Dejarás amigos en el camino, algún amor imposible, muchos recuerdos que un día se extinguirán, un álbum de fotos que no querrás volver a mirar, pero guardarás las canciones, los libros que han sido como faros que te han resguardado del naufragio. Quizá no habrá muchas victorias por celebrar, pero un día llegarás a tierra firme con la convicción de haber sobrevivido. Y los poemas te hablarán al oído y las musas se rebelarán ante tus desvaríos. Y no, seguramente no serás el mejor tipo del mundo, pero de menos serás coherente contigo mismo. Y tendrás derecho a mirar a los ojos y odiar a los corruptos y maldecir a los cretinos. Y serás solidario con los desprotegidos y crítico con los poderosos. Y no volverán a engañarte más porque has crecido a la sombra de falsas esperanzas y discursos podridos de los presidentes más grises o los políticos sin escrúpulos. Y cada mañana te levantarás con ganas de que este país encuentre un revulsivo, pero convencido de que la mejor revolución empieza por uno mismo. Y sí, como dictan los himnos verdaderos, hay que desgarrarse la voz y gritar que tú no estás podrido. O como bien dice Joaquín Sabina: “Me considero un rojo sin diminutivos. No soy un rojillo, soy un rojo. Y eso no quiere decir comunista, ni socialista, ni anarquista, quiere representar esa hermosísima ideología de hace unos años, que hacía creer que esta infamia de mundo podía cambiar de alguna manera”. ¿Y por qué escribo todo esto? Sólo es una declaración de principios. Además hay días en que mi humor no está para carnavales. Y encima de todo, mis ideas nunca son una parvada de palomas mensajeras, sino que revolotean en mi cabeza cual bandada de murciélagos que necesitan la noche para sentirse vivos, aunque sea por unas horas.

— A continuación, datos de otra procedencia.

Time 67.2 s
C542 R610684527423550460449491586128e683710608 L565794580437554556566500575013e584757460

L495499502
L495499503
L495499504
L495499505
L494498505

jueves, 7 de octubre de 2010

Sólo te queda empeñar el alma

A veces me siento como un tonto, esperando algo que me diga que la vida es mucho más que esta sucesión de soledades, este recuento de maldiciones o fracasos. Y me da por poner una y otra vez la misma canción:

“Hice un lugar en el refugio de mis sueños/ y guardé ahí mi tesoro más preciado,/ donde no llega el hombre con sus jaulas/ ni la maquinaria de la supervivencia…/ Me fue más fácil intentar la vida,/ que venderla al intelecto y la conformidad./ Y ahora sólo un camino he de caminar…/ Y morir queriendo ser libre, encontrar mi lado salvaje”. Cómo tú, como tus padres, como el vecino, igual que el microbusero, la enfermera, el policía, los maestros, el licenciado o aquel arquitecto, la mesera y cualquier estudiante, siempre he sido un número. No importa el nombre, lo que cuenta es la matrícula, la cantidad que debes, los intereses que pagas, el número de cuenta, el número en la lista, el tanto por ciento de una encuesta o un turno en el banco.

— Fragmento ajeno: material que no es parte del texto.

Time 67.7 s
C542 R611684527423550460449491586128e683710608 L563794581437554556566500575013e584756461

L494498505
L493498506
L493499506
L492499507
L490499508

Desde que recuerdo siempre he sido una cifra. En la primaria era el número 12 o el 14 en la lista, pero en la secundaria me asignaron el 17 durante tres años.

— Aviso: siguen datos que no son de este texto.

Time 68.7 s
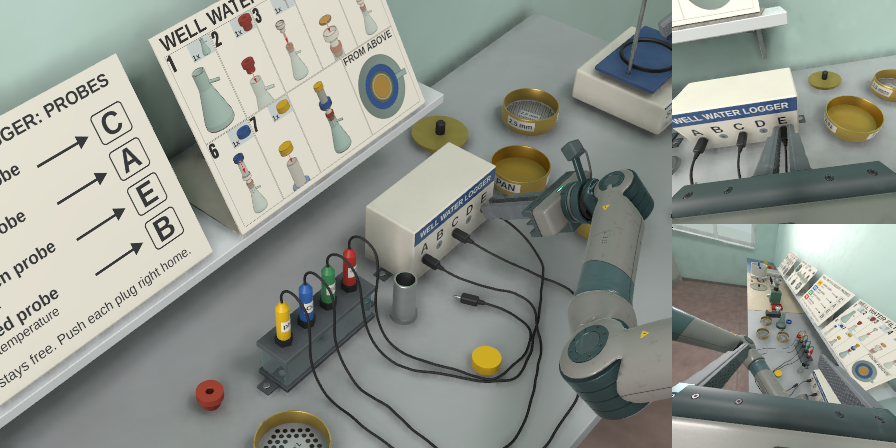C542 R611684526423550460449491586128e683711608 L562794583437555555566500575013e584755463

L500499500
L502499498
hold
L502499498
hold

En las cascaritas del recreo siempre me escogían al último sólo porque usaba lentes, pero ahora resulta que para Hacienda soy una prioridad. Y cómo no, si lo que quieren es cobrarme impuestos, aunque en mi calle el alumbrado público esté descompuesto, pese a que el Preciso no ha respondido a mis expectativas y este país siga en la ruina. Quién sabe si les deba algo, pero no creo poder pagarles en efectivo y mi alma tiene visa para el purgatorio desde hace un buen rato. Además mi saldo bancario es frecuentado por los ceros, así que mejor les hago un inventario por si planean un embargo.

Soy dueño de muchos defectos, de mil suspiros frente a la ventana, tengo la letra incompleta de un bolero, he comprado un traje negro, ya soñé con mi funeral y por fin terminé mi epitafio. No he dictado mi testamento porque desde niño sólo ahorro retazos de memoria para no olvidar lo feliz que era.

Desde que recuerdo nunca confíe demasiado en la vida, mucho menos en el destino, así que todos los días me encomiendo a un San Judas de yeso que me mira con ternura. En cambio, el póster de Darth Vader siempre destella malicia.

Por poco lo olvido, pero también tengo una máscara de Blue Demon, así como un Pato Lucas de peluche despeinado, todos los libros de Bukowski, acetatos de Los Fabulosos Cadillacs y Radio Futura, un reloj que se retrasa cada hora, un saxofón desafinado, una Betamax descontinuada, un Atari descompuesto, este maldito refrigerador que ronca más que mi abuelo, el faro de un Volkswagen que estrellé en la madrugada, un banderín de los Pumas, los 20 poemas de amor y una canción desesperada y un tarot que lee el pasado.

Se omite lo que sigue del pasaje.